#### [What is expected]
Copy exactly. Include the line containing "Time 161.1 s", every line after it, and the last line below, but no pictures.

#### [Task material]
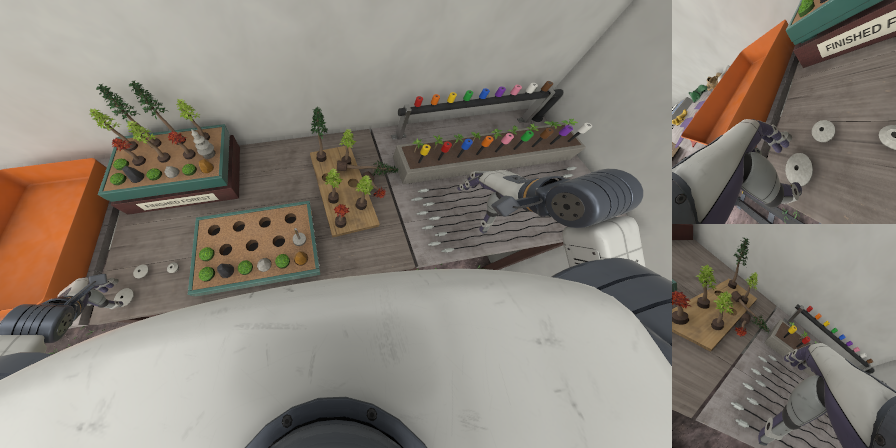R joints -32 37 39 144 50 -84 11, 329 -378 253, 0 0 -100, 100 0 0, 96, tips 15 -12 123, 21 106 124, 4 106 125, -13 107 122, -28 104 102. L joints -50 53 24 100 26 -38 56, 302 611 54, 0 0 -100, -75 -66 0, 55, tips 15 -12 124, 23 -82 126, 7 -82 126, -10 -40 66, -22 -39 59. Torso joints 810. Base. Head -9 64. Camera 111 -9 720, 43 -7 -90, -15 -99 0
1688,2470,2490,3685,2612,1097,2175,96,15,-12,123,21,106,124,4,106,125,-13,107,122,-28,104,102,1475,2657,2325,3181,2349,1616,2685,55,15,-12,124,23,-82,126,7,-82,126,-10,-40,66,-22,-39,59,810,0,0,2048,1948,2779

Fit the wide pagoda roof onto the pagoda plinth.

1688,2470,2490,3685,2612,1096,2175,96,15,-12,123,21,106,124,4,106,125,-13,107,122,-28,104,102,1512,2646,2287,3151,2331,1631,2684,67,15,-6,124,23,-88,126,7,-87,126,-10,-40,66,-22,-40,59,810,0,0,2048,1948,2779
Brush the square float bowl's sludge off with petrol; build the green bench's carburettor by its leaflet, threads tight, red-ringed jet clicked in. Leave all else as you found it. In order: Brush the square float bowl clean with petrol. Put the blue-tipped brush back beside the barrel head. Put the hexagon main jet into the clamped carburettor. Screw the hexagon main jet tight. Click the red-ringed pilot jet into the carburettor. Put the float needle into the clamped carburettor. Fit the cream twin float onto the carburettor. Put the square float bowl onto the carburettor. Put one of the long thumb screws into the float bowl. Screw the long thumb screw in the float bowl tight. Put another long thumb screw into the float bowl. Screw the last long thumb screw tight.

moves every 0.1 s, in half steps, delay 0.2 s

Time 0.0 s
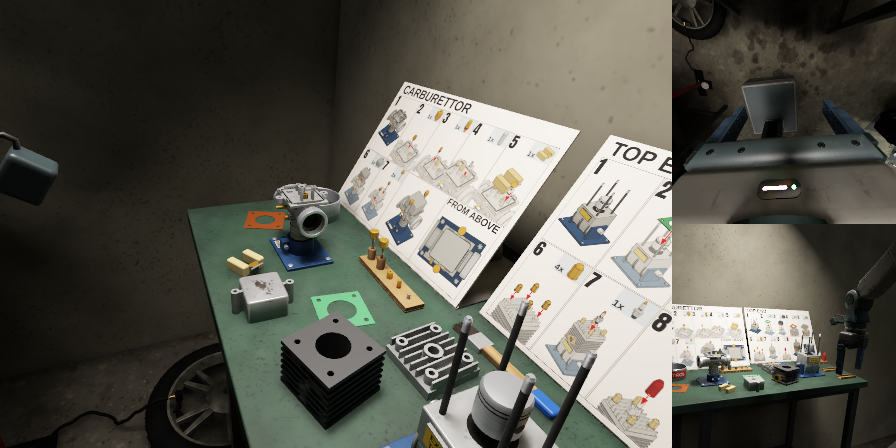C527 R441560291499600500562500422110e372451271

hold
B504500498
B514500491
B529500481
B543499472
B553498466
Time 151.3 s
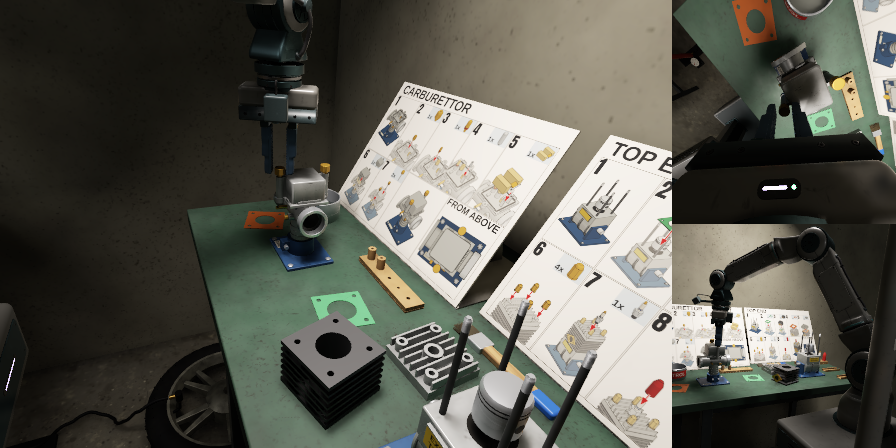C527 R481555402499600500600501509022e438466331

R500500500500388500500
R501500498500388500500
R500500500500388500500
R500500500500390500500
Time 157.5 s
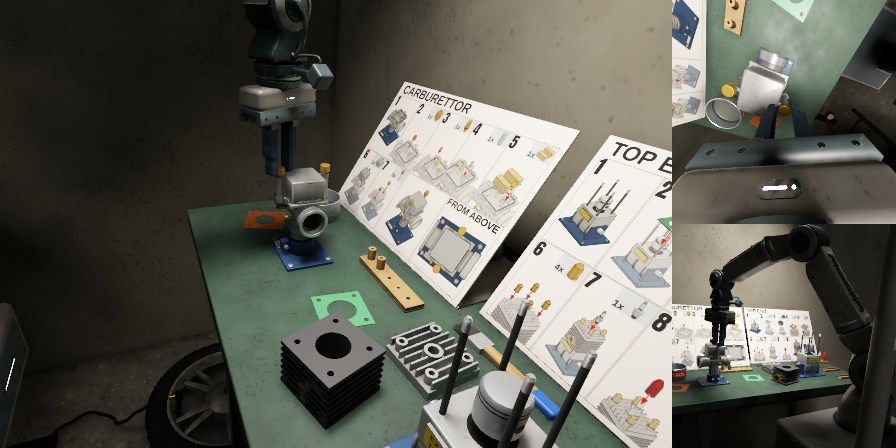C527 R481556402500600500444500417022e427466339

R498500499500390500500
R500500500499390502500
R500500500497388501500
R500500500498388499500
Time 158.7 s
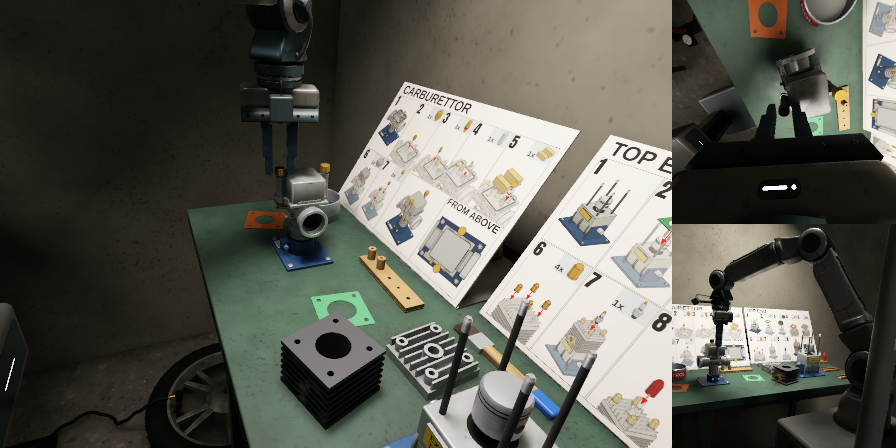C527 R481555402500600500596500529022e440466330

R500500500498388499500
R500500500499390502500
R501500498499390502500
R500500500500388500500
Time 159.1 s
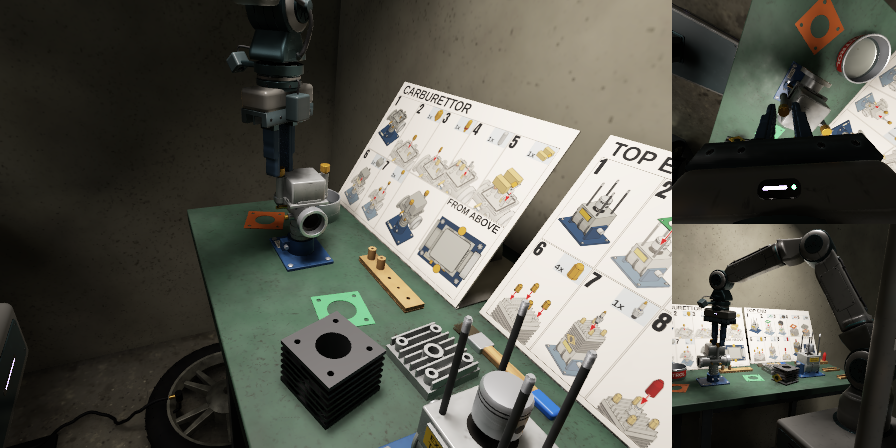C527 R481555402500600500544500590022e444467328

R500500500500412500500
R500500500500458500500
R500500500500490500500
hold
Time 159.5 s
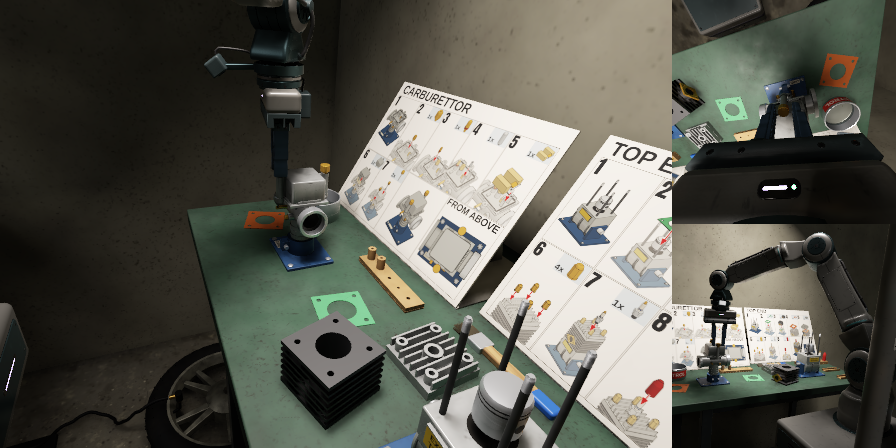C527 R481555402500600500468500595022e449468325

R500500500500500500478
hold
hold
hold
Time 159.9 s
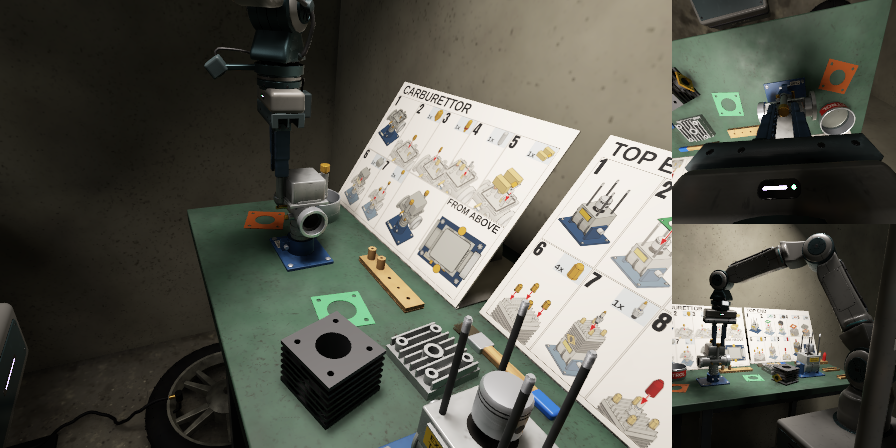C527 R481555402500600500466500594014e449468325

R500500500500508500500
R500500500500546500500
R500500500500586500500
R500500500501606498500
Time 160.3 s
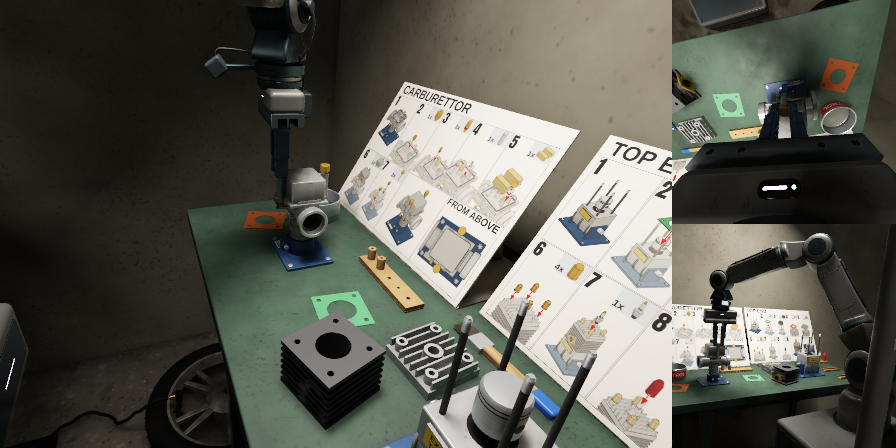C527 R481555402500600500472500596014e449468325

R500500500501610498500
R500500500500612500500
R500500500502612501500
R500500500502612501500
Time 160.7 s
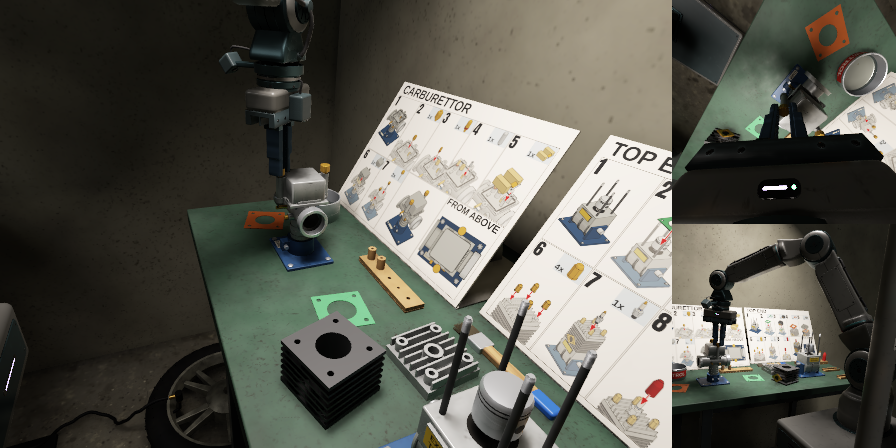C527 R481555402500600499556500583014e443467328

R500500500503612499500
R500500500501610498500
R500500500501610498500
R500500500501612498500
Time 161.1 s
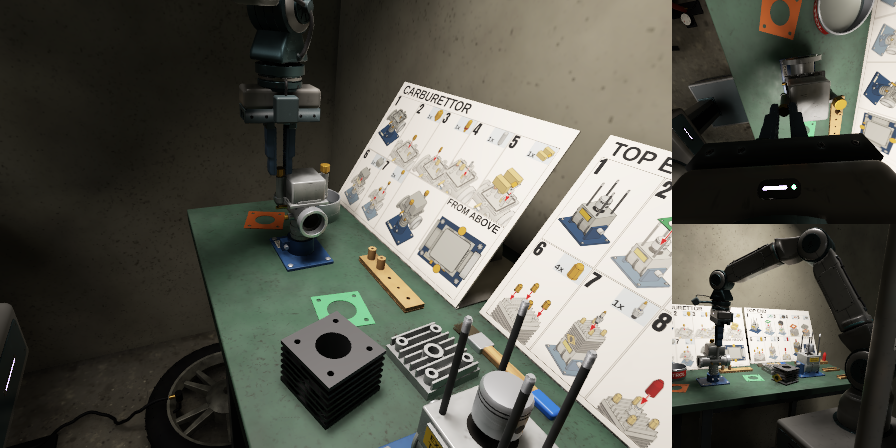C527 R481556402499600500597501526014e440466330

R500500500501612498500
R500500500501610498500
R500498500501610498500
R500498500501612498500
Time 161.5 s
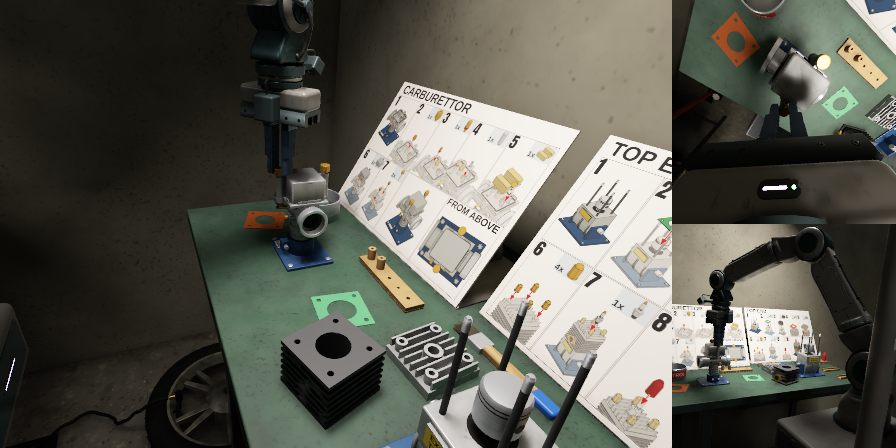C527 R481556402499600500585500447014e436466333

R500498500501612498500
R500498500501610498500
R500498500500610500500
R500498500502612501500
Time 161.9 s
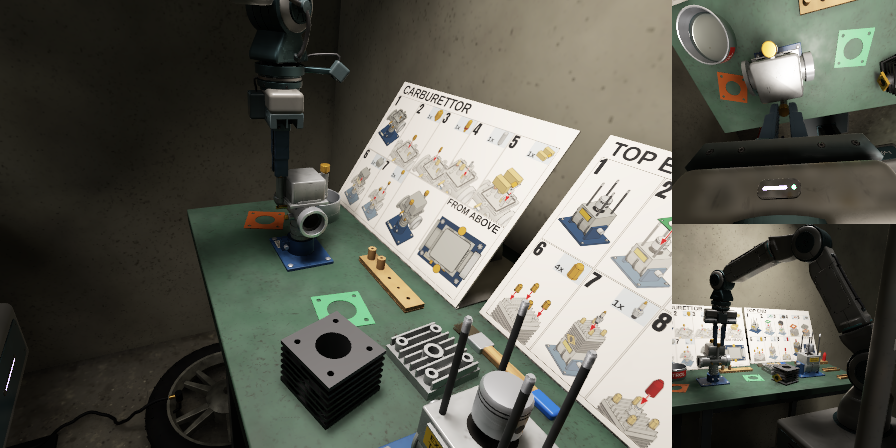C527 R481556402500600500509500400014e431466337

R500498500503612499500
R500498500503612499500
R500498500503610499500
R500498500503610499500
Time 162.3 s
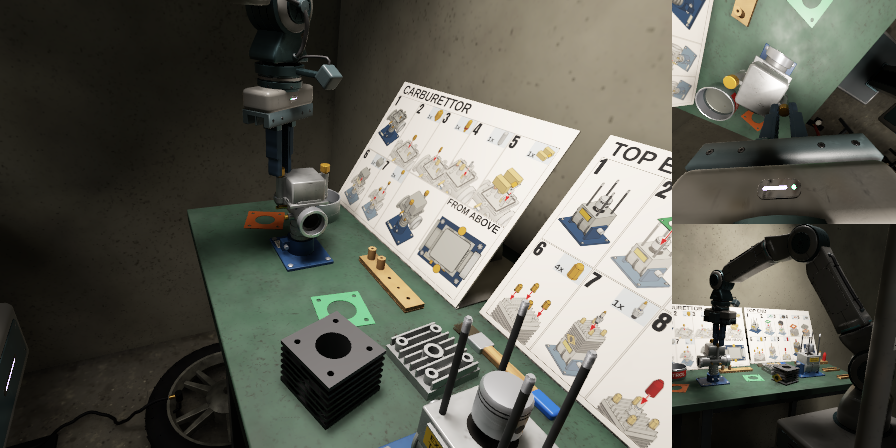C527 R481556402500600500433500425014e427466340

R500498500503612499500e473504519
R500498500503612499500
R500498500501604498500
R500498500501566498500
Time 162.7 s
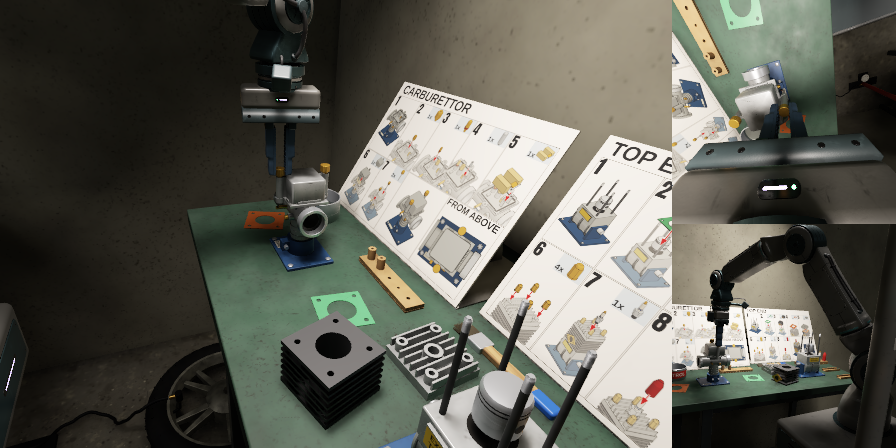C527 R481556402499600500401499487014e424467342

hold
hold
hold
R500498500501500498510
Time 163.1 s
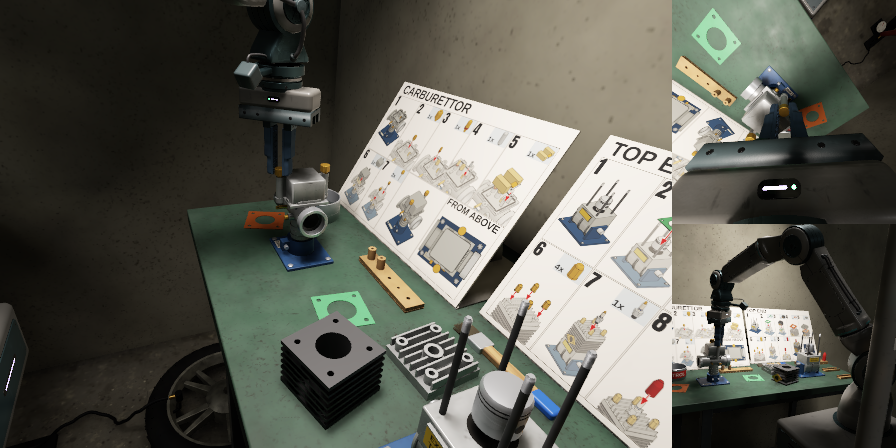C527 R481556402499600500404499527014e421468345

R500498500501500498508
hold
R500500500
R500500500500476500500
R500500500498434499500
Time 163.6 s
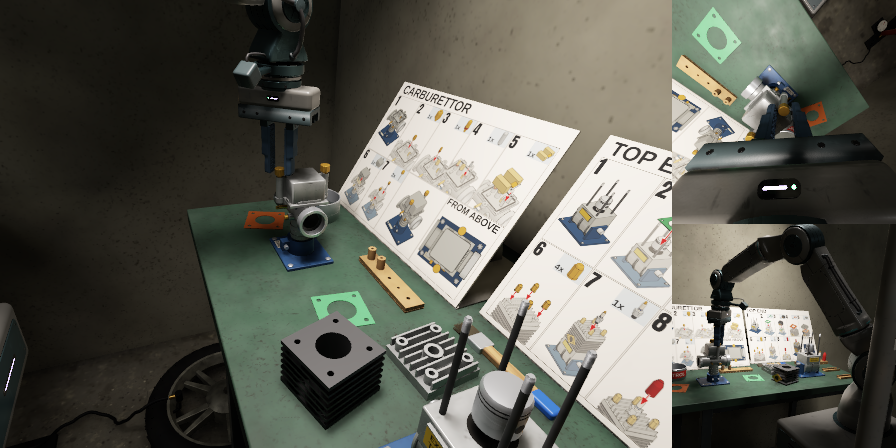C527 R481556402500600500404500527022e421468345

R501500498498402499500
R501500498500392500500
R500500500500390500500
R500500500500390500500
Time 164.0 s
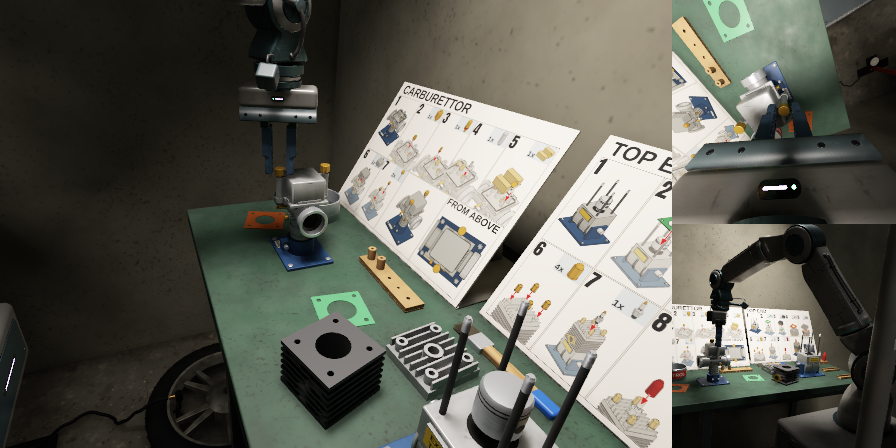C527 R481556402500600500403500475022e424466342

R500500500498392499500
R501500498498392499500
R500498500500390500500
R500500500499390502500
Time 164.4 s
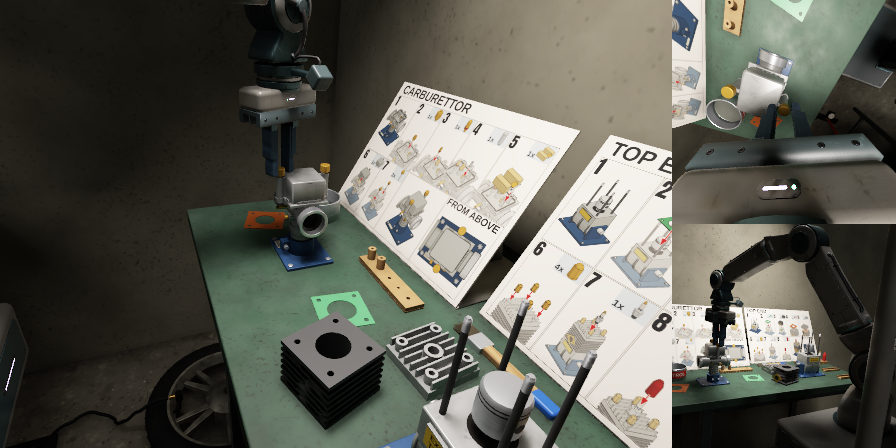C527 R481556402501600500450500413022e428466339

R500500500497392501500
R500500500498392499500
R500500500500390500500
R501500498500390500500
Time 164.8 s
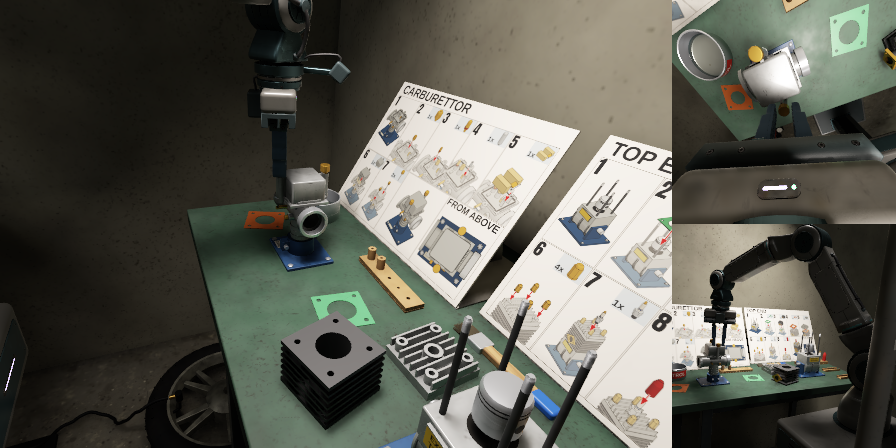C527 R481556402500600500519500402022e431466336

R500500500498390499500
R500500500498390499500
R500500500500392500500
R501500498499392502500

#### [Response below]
Time 161.1 s
C527 R481556402499600500597501526014e440466330

R500500500501612498500
R500500500501610498500
R500498500501610498500
R500498500501612498500
Time 161.5 s
C527 R481556402499600500585500447014e436466333

R500498500501612498500
R500498500501610498500
R500498500500610500500
R500498500502612501500
Time 161.9 s
C527 R481556402500600500509500400014e431466337

R500498500503612499500
R500498500503612499500
R500498500503610499500
R500498500503610499500
Time 162.3 s
C527 R481556402500600500433500425014e427466340

R500498500503612499500e473504519
R500498500503612499500
R500498500501604498500
R500498500501566498500
Time 162.7 s
C527 R481556402499600500401499487014e424467342

hold
hold
hold
R500498500501500498510
Time 163.1 s
C527 R481556402499600500404499527014e421468345

R500498500501500498508
hold
R500500500
R500500500500476500500
R500500500498434499500
Time 163.6 s
C527 R481556402500600500404500527022e421468345

R501500498498402499500
R501500498500392500500
R500500500500390500500
R500500500500390500500
Time 164.0 s
C527 R481556402500600500403500475022e424466342

R500500500498392499500
R501500498498392499500
R500498500500390500500
R500500500499390502500
Time 164.4 s
C527 R481556402501600500450500413022e428466339

R500500500497392501500
R500500500498392499500
R500500500500390500500
R501500498500390500500
Time 164.8 s
C527 R481556402500600500519500402022e431466336

R500500500498390499500
R500500500498390499500
R500500500500392500500
R501500498499392502500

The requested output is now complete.